I was curious about the wood filament as well, but after seeing the sample photo’s I’m not really impressed. The dust seems too fine to actually enhance the final print in a meaningful ‘woody’ manner
depends of which type of wood one makes reference to… as well as another understands as being referred to.
That being said, I’m also not at all impressed by how the “wooden” print looks like in the end… I was considering ordering 6 to 10 spools for some projects I wish to print in wood filament, but after seeing @Rossero’s photo, I have serious doubts it’s worth buying.
Bambu Lab haven’t added a Wood category to the filaments page, so currently the only link I spotted to get to the Wood filament is the link from the Black Friday page.
That reminds me of the almost 8 months wait to get the 4-in-1 PTFE Adapter. Every time it was shown “in stock” and i was busy ordering it, it sort of vanished from the stock by the time i was reaching the payment stage. Finally I’ve pre-order it and paid, then waited for about 2 more months until it finally got delivered.

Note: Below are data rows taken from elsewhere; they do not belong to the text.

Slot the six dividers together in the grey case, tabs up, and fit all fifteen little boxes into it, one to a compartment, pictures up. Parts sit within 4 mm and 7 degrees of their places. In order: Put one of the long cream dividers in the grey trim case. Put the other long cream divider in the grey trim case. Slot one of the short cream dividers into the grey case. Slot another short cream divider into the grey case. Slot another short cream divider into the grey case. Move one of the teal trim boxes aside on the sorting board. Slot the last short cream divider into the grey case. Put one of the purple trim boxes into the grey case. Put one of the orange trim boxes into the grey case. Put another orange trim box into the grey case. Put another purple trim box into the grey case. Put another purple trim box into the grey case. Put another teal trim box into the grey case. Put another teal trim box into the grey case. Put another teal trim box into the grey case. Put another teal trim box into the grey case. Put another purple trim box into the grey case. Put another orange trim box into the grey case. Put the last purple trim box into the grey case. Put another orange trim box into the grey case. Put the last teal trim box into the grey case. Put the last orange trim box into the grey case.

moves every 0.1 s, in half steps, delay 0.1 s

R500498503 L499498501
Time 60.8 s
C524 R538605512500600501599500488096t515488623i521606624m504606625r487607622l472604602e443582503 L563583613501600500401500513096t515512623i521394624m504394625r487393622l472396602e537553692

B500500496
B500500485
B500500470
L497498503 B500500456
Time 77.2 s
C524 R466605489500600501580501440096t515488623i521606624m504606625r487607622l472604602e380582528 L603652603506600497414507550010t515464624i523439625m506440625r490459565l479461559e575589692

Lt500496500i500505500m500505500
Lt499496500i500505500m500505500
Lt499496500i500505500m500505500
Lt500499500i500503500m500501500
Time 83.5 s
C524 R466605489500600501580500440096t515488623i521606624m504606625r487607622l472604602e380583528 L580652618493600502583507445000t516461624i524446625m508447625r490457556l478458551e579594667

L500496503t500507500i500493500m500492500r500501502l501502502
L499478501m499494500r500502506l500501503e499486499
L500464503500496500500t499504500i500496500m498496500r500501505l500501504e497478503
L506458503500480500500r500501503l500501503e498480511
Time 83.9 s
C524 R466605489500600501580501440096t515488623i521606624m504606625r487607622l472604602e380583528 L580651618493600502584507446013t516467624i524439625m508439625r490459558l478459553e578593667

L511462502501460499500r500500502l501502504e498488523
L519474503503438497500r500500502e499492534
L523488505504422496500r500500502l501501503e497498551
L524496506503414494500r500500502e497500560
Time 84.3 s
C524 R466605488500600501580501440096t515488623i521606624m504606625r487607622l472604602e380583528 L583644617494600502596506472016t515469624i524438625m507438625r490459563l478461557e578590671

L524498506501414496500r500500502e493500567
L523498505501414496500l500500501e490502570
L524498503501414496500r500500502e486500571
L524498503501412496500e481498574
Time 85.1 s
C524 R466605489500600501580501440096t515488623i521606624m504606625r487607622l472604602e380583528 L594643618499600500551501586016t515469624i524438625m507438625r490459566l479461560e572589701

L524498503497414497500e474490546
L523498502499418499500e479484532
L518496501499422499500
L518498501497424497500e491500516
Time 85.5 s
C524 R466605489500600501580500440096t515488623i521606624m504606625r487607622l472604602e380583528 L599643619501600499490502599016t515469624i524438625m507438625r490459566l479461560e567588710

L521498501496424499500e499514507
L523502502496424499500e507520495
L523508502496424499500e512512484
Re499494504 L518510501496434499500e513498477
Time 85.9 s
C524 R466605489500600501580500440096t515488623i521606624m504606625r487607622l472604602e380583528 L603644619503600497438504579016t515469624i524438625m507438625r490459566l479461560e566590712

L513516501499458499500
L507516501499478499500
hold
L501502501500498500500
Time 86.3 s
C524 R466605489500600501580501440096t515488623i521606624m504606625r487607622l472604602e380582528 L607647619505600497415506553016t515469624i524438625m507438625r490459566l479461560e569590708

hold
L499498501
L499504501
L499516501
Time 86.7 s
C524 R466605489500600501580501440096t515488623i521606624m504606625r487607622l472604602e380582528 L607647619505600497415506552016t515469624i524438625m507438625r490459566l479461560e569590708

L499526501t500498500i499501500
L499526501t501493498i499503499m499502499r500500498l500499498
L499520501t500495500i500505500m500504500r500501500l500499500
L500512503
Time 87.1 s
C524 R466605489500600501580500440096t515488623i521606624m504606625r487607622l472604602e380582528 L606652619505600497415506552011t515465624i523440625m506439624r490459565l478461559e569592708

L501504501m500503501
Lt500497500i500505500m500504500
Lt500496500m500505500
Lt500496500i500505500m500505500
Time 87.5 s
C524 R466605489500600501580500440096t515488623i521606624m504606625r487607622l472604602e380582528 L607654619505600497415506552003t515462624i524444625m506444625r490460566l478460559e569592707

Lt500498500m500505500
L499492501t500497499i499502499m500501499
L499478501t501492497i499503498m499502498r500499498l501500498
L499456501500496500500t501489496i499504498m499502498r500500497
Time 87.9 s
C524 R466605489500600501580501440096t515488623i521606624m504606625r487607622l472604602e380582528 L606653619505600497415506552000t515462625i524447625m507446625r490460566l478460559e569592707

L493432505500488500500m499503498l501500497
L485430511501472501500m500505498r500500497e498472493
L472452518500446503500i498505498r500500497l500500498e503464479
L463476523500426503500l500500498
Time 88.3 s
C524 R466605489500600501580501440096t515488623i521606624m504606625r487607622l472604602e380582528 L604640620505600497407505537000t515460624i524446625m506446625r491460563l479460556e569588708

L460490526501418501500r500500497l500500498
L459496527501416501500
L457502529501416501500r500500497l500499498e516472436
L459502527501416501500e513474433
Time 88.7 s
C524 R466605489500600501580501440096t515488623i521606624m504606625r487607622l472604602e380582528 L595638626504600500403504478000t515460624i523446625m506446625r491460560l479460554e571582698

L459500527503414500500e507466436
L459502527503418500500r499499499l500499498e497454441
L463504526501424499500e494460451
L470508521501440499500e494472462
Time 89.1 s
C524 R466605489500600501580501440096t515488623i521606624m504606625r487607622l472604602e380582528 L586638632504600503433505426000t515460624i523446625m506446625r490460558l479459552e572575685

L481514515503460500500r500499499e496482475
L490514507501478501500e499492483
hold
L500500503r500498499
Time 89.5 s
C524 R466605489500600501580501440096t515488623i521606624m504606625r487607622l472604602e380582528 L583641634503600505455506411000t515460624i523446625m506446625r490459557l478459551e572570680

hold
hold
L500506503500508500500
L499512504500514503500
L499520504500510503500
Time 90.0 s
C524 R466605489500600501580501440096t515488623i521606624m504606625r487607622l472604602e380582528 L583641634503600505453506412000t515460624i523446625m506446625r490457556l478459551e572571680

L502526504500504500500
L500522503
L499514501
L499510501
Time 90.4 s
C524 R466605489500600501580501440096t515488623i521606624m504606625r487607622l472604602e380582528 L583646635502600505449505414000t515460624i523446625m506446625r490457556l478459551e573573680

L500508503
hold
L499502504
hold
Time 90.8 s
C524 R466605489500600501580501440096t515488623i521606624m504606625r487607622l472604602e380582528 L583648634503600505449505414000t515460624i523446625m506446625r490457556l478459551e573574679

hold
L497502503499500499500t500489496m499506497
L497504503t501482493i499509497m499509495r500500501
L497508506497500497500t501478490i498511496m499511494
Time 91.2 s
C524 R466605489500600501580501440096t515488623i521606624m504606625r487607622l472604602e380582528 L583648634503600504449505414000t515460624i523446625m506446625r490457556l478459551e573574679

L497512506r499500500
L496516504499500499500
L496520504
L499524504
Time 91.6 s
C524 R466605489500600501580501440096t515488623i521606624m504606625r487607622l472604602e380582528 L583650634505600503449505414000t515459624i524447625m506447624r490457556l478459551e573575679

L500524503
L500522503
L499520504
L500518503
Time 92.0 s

I was excited about the Color TPU filaments until I saw it’s 68D Shore hardness. That’s about as soft as a bowling ball or golf ball. That’s out of range of TPU as far as I’m concerned.
It easily printed one of my multiple colour AMS requiring coasters in the same time it would have taken for PLA.
Blends well, sharp corners, between adjacent colours.
You are obviously correct, not 95A. I printed one of my TPU key rings which with 95A bends and flexes and goes back to its original shape, the TPU for AMS. Was harder to go back to the original shape. Still worked fine though.
I think it should be called something else to more easily differentiate it from the more common 95A TPU. Obviously, they are both TPU.
It is a different category altogether, I welcome it and I moan about everything.
I’m sure someone will find a use for it. I typically use 60-70A TPU. If I wanted something that hard (68D), I’d use nylon. But it was the colors that caught my eyes.